The Function malloc is most commonly used to attempt to ``grab'' a continuous portion of memory. It is defined by:

   void *malloc(size_t number_of_bytes)

That is to say it returns a pointer of type void * that is the start in memory of the reserved portion of size number_of_bytes. If memory cannot be allocated a NULL pointer is returned.

Since a void * is returned the C standard states that this pointer can be converted to any type. The size_t argument type is defined in stdlib.h and is an unsigned type.

So:

    char *cp;
		 cp = malloc(100);

attempts to get 100 bytes and assigns the start address to cp.

Also it is usual to use the sizeof() function to specify the number of bytes:

    int *ip;
		 ip = (int *) malloc(100*sizeof(int));

Some C compilers may require to cast the type of conversion.
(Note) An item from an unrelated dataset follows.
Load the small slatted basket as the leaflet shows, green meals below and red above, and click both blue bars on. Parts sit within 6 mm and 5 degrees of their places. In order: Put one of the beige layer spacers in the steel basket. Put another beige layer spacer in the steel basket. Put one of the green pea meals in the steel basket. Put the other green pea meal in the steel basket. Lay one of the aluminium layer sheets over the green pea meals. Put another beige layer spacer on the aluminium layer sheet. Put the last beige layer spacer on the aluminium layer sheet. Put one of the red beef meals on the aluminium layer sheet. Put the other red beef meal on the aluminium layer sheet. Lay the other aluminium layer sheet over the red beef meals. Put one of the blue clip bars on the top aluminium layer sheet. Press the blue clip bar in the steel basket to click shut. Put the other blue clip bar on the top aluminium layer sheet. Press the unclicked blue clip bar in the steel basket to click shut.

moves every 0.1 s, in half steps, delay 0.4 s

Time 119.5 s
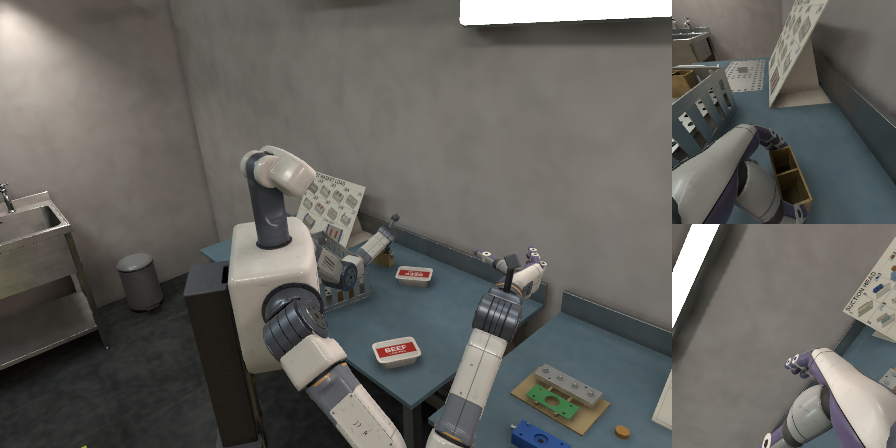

The (int *) means coercion to an integer pointer. Coercion to the correct pointer type is very important to ensure pointer arithmetic is performed correctly. I personally use it as a means of ensuring that I am totally correct in my coding and use cast all the time.

It is good practice to use sizeof() even if you know the actual size you want -- it makes for device independent (portable) code.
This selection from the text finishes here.